Stud 8/b has been a staple of most mixed game rotations for quite some time. If these mixes include draw games most often the “super sized” version of Stud 8/b is quickly becoming the game of choice. Draw players tend to like action and this game really delivers that. If there are loose players in the game it also very profitable. So if money and more fun sound good to you then let’s get started.
Note: This article assumes at least a working knowledge of regular Stud 8/b. If you do not have that, I can’t think of a better resource than Ray Zee’s High/ Low Split for Advanced Players to quickly get you up to speed.
Rules and Running of the Game
There are several variations of this game but the most common version spread in Las Vegas and Atlantic City plays as follows. Each player is dealt four cards face down and one up card.
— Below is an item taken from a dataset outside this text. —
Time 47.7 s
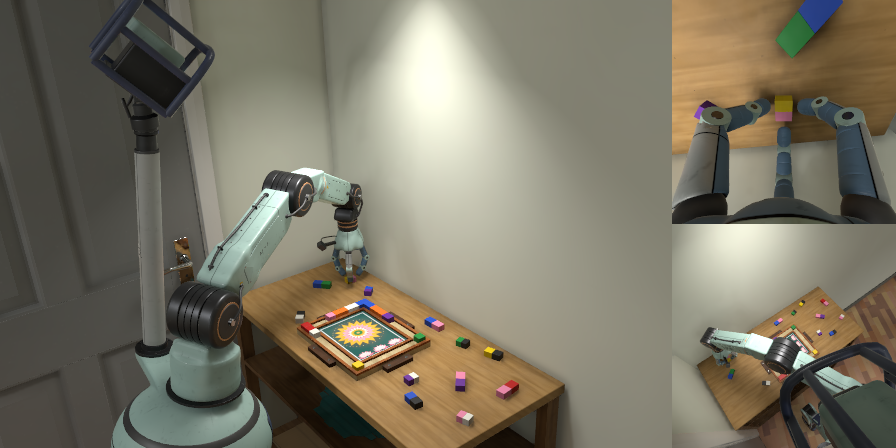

Unlike regular Stud Hi/ Low the high card brings in the forced bring in bet. A round of betting occurs and players discard two cards before 4th Street is dealt. The high hand is first to act on all subsequent streets. This game produces a lot of action and everyone is dealt five cards so it is not uncommon to run out of cards. As in normal stud games a community card should be used on 7th Street as opposed to a reshuffling of the burn cards.
The timing of the discards tends to vary from game to game. In Las Vegas it was almost always performed after the round of betting on 3rd street. The dealer would collect all of the discards starting with the one seat. Recently in an Atlantic City game several of the regulars stated that the discard should be done concurrently with putting money into the pot.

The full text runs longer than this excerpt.